We've had a lot thrown at us. A lot of labels. A lot of potential diagnoses. A lot of maybes and what ifs regarding our children.
And yet, the reality is this. These are the same beautiful children we've always had. The ones that God gave us. Created in his image. Cherished by him. Christ died and rose for Mercy, Gilead, Abel, and Pip. Not for mitochondrial depletion, autism spectrum disorder, sensory processing disorder, FPIES, or mild cerebral palsy. Those things, or the possibility of those things, are not who they are.

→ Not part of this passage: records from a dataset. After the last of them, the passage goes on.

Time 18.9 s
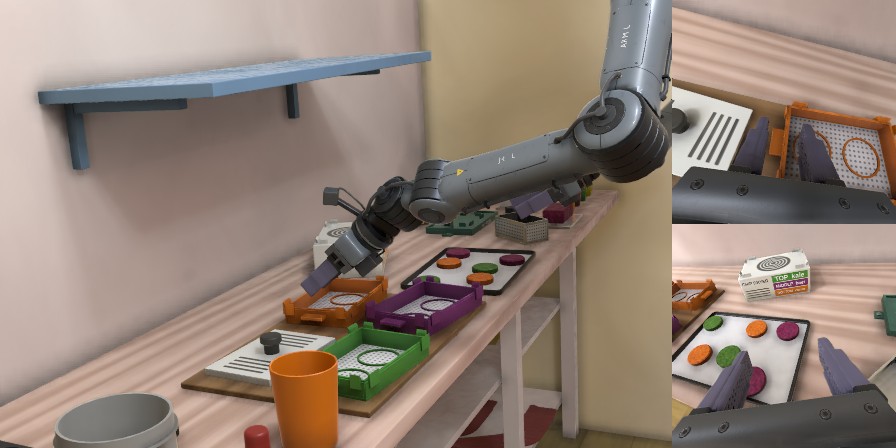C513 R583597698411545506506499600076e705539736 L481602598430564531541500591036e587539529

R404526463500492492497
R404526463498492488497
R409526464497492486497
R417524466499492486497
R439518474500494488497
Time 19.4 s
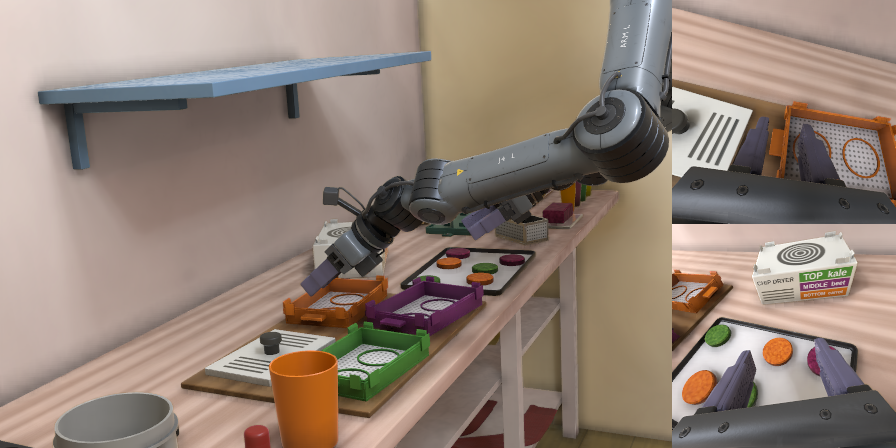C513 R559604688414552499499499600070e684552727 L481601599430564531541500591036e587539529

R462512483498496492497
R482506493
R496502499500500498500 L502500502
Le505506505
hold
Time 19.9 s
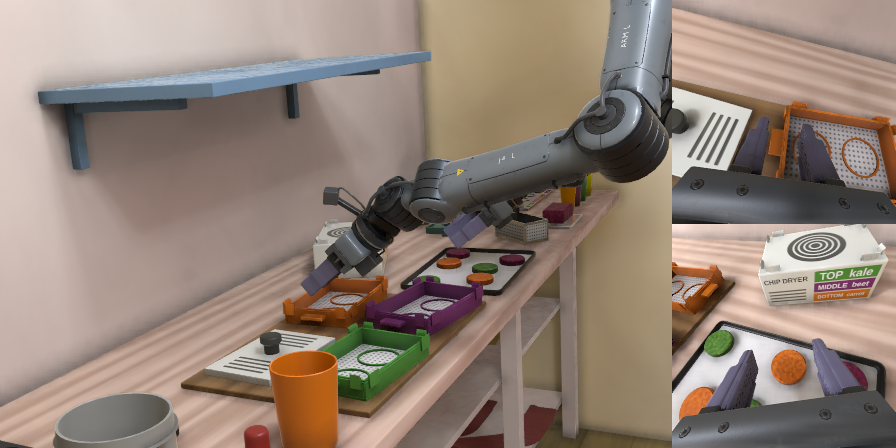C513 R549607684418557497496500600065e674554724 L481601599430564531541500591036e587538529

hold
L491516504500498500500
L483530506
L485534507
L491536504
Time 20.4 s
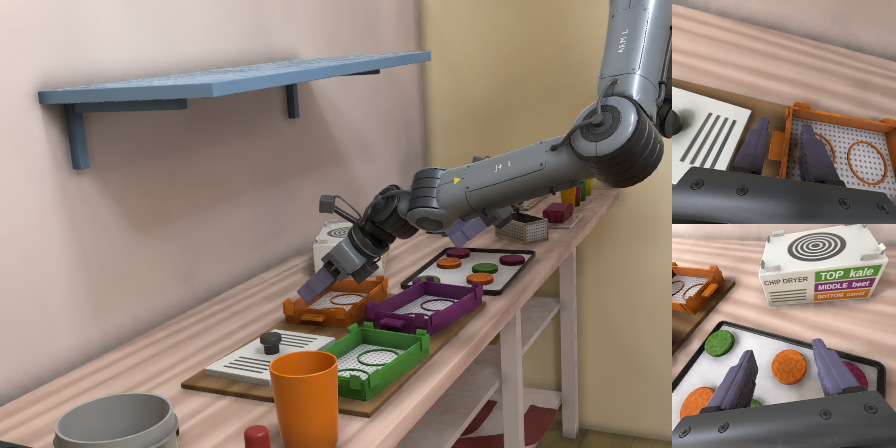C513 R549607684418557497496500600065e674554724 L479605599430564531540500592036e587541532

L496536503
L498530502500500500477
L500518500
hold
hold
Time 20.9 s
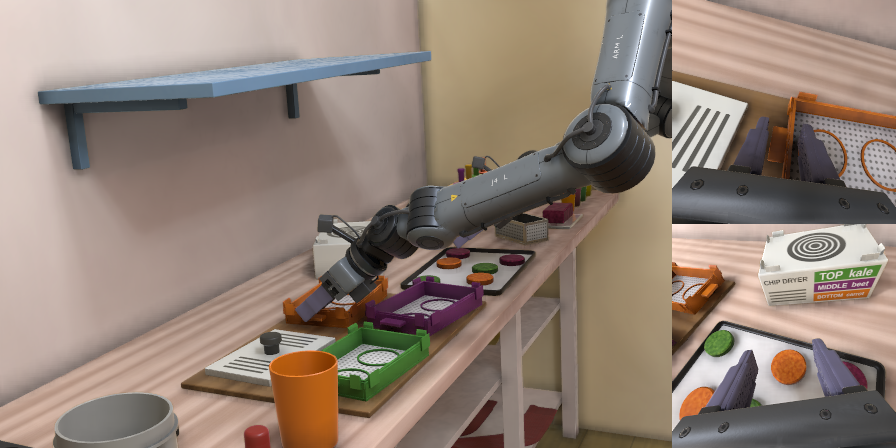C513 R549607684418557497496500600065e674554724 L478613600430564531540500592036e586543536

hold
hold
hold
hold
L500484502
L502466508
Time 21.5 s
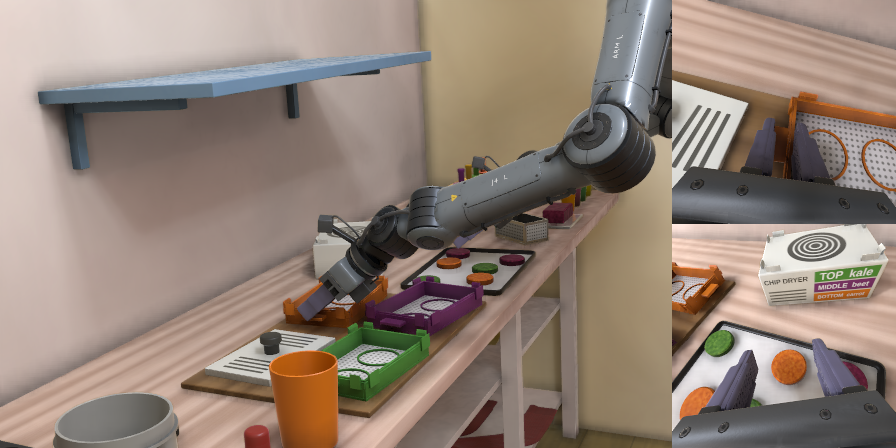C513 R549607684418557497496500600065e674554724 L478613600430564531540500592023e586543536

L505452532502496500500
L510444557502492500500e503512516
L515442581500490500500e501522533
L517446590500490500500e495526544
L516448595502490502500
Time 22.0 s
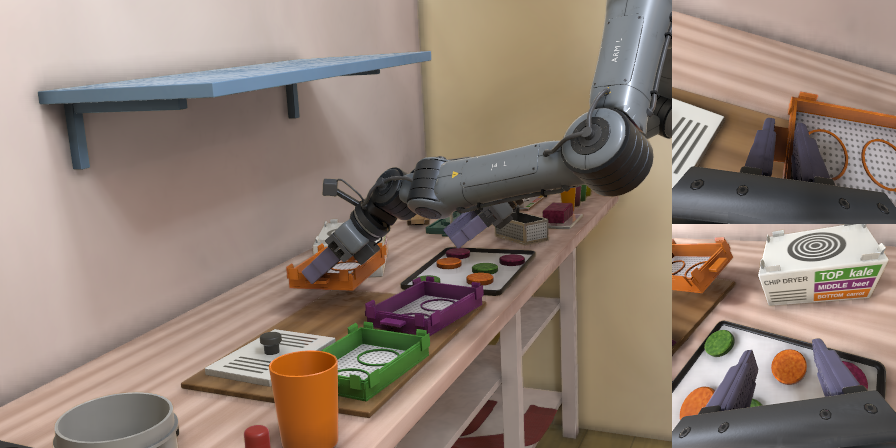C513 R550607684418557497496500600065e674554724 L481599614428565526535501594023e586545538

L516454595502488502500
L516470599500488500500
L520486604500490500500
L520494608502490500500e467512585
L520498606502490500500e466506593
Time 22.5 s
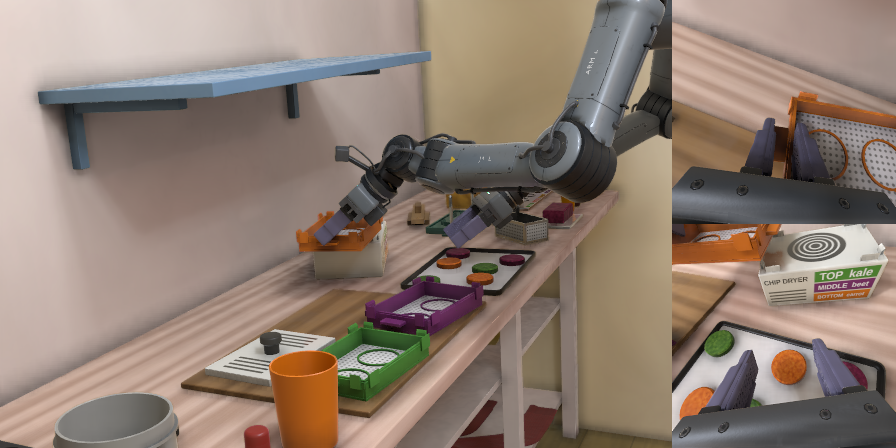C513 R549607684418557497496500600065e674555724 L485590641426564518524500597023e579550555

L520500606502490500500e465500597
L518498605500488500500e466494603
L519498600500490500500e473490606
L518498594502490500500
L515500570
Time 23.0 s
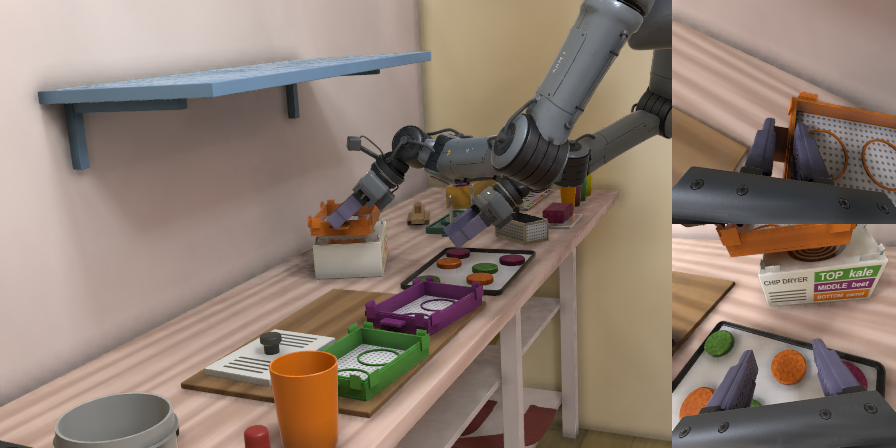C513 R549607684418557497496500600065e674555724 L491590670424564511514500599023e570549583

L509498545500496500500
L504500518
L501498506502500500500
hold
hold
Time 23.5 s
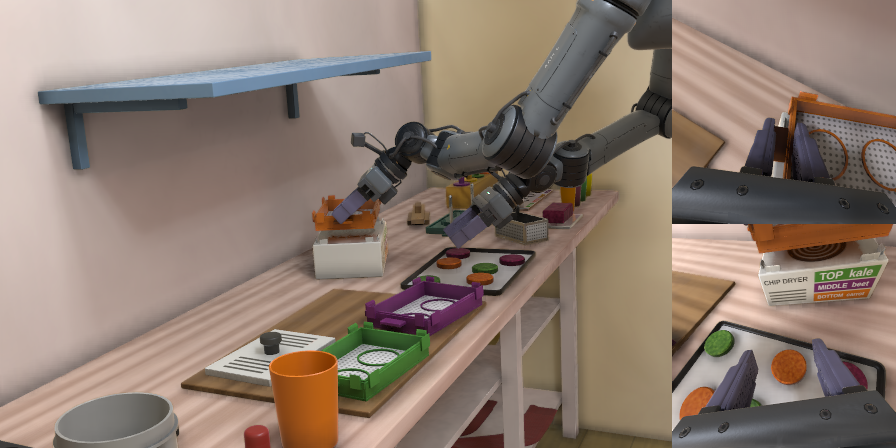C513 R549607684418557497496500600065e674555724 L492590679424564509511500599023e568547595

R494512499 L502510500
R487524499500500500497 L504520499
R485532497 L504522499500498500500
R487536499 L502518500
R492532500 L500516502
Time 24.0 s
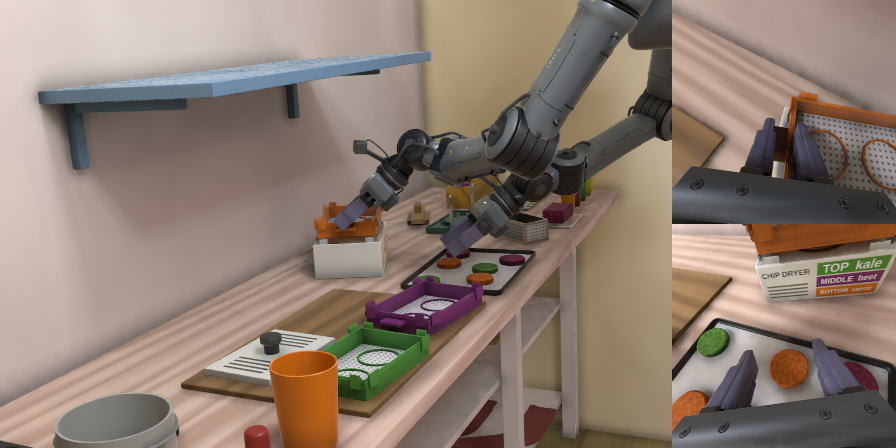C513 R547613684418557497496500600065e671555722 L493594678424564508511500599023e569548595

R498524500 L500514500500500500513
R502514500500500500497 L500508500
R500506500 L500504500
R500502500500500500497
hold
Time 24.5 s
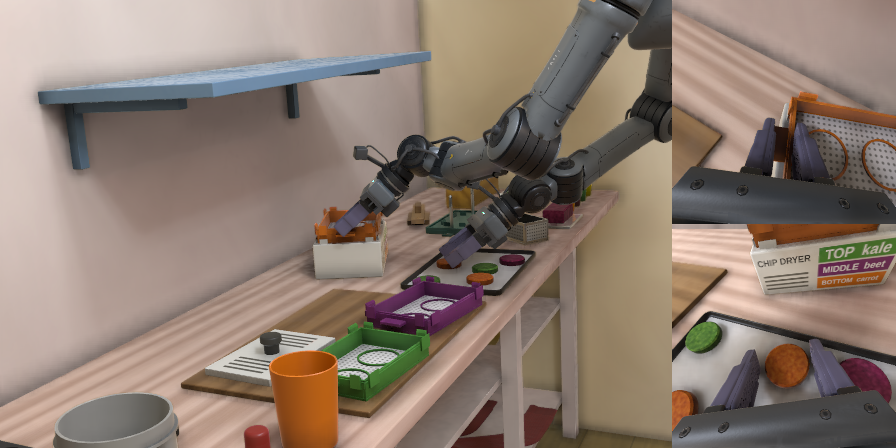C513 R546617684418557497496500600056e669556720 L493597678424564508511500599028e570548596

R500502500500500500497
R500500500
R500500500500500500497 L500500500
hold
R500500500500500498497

I still cry a lot. I'm exhausted and confused. I don't know how to be the best mom to them. This is hard! But hope blooms. It blooms when the child who struggles with empathy pats his baby brother and says "it's okay, we're almost home" when he's crying in the car. It blooms when Pip takes a whole three ounces from the bottle. It blooms when Gilead works up the nerve and strength to go down a tunnel slide.
We have been so loved by the body of Christ. Our children know that Jesus loves them. They have no concept that he might not.
So we keep living each day in hope. I administer meds. We go to therapy. Teach bodies to move properly, go to appointments, and teach little people that Jesus loves them. That they are created in the image of God--feeding tubes, motor delays, and all. They are no less a reflection of Him.
|Morning medication ritual.|
And this year we celebrate our hope in the risen Christ. We don't deny that life is hard. It is hard. But Christ is risen, and He is here. He is here. He's alive. And there's so much hope.